No sé si contestarle o despedirme por fin, centrarme en mis cosas y no en su vigilancia que me acosa y me cerca cada vez un poco más, cuando me sobresalta el timbre estridente de la puerta, tanto que a punto estoy de dejar caer el paquete con los sesos al suelo.
—¿Has hecho otro encargo al vivero? —comenta Estrella.
—No, y tampoco espero a nadie —no consigo disimular mi extrañeza y, quizá por su reflejo, las dos nos miramos inquietas.
—Ya voy yo a abrir —dispone en plan sargento—, pero por si acaso no te vayas muy lejos, espera aquí a ver de qué se trata.
—Tengo prisa, atiende tú a quien sea —objeto, y sin obedecerla me aferro al picaporte para salir por la puerta de atrás, como una vulgar ratera, cuando una doncella asustada irrumpe en la cocina para anunciarnos que afuera hay dos personas que me reclaman.
—¿Y no han dicho quiénes son? —inquiero con curiosidad.
—Sí, son de la policía.
* * *
Cuando entro a la antigua salita de té de mamá, tan a rebosar de arte y magnificencia, por más que me haga una idea aproximada de quién me aguarda, no puedo reprimir mi sorpresa. Y menos mal que he logrado que no me acompañe Estrella, empeñada en apuntarse a la reunión y a quien finalmente disuadí con argumentos tan contundentes como que la visita tendrá que ver con el librero fugado y que, por mucho que piense que soy una incapaz, me basto yo sola para atender a los agentes.
Rígidos y sin sentarse, como dos chiquillos embarrados recién llegados del parque temerosos de manchar cualquier superficie sobre la que osaran apoyarse, me topo con los dos policías que interrogaron al librero anarquista en su local, el mismo que, hay que ver lo que son las coincidencias, tanto disfrutó hace unas cuantas noches en este mismo salón.

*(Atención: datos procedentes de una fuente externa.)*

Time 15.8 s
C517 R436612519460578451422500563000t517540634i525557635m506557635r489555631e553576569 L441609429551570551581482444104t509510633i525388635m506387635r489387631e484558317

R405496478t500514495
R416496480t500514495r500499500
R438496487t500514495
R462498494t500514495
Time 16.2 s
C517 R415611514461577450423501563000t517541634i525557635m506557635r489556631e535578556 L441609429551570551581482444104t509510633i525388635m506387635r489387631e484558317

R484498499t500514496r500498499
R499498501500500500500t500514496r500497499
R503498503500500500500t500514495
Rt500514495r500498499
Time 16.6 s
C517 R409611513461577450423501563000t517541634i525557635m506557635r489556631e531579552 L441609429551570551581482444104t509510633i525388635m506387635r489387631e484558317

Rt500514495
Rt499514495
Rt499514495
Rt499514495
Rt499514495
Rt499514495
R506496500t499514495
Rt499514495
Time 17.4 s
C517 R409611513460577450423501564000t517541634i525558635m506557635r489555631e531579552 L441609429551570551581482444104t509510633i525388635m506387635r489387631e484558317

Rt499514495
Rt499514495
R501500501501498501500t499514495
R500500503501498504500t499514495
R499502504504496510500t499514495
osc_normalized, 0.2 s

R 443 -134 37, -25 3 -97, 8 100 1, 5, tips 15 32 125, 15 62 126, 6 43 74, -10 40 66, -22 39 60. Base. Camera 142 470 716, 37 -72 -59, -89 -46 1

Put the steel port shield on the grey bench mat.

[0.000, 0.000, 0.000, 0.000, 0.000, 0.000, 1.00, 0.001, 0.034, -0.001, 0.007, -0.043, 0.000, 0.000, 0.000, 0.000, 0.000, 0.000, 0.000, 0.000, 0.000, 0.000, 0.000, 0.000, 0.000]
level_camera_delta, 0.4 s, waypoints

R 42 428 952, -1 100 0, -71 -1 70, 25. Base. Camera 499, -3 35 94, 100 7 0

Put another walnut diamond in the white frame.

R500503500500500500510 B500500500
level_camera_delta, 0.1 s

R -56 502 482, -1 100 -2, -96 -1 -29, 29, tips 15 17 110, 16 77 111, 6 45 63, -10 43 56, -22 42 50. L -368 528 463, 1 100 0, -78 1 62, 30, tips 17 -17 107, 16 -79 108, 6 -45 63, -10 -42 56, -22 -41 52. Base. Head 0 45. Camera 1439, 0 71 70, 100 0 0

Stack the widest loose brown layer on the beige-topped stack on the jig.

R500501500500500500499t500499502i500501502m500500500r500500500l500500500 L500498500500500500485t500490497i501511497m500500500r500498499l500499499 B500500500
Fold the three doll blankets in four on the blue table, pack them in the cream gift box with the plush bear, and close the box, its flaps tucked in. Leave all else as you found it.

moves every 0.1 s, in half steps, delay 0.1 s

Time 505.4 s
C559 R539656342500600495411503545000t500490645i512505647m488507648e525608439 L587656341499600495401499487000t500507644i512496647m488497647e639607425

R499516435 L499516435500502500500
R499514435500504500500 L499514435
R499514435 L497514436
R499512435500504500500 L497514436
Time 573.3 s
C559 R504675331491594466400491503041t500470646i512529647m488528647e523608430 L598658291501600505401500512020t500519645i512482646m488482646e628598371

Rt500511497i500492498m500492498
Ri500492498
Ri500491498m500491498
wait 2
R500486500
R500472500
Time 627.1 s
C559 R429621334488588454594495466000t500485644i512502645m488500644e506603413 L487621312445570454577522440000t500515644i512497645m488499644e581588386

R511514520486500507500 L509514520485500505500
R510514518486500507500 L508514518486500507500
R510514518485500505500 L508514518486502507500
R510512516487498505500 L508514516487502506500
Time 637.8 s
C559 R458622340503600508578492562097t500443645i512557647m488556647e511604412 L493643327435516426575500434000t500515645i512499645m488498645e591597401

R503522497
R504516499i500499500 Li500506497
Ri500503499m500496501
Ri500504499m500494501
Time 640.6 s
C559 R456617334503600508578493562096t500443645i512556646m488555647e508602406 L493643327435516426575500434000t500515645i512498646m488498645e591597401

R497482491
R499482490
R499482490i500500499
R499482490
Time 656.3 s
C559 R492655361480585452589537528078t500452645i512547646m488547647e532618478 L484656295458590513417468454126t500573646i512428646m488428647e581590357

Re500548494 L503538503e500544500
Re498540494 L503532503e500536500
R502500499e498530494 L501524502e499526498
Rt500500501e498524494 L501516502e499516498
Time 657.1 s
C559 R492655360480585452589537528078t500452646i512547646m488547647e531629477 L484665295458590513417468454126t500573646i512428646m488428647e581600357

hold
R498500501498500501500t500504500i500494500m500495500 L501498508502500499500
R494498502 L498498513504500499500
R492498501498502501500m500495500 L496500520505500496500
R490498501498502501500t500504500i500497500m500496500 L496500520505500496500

El mayor, tan hosco como la tarde de nuestro encuentro en la librería, no deja de pasearse por la estancia con un rictus áspero y las manos a la espalda. El joven, en cambio, se mantiene en una esquina de la alfombra, con los brazos pegados a su costado y los ojos entrecerrados, no sé si a causa del asombro que le causan las antigüedades y excentricidades que cuelgan de las paredes o, precisamente, por el hastío que le provoca tanto arte concentrado en un mismo lugar.
—Buenos días, inspector Esparbel. Cuánto ha pasado desde nuestro último encuentro.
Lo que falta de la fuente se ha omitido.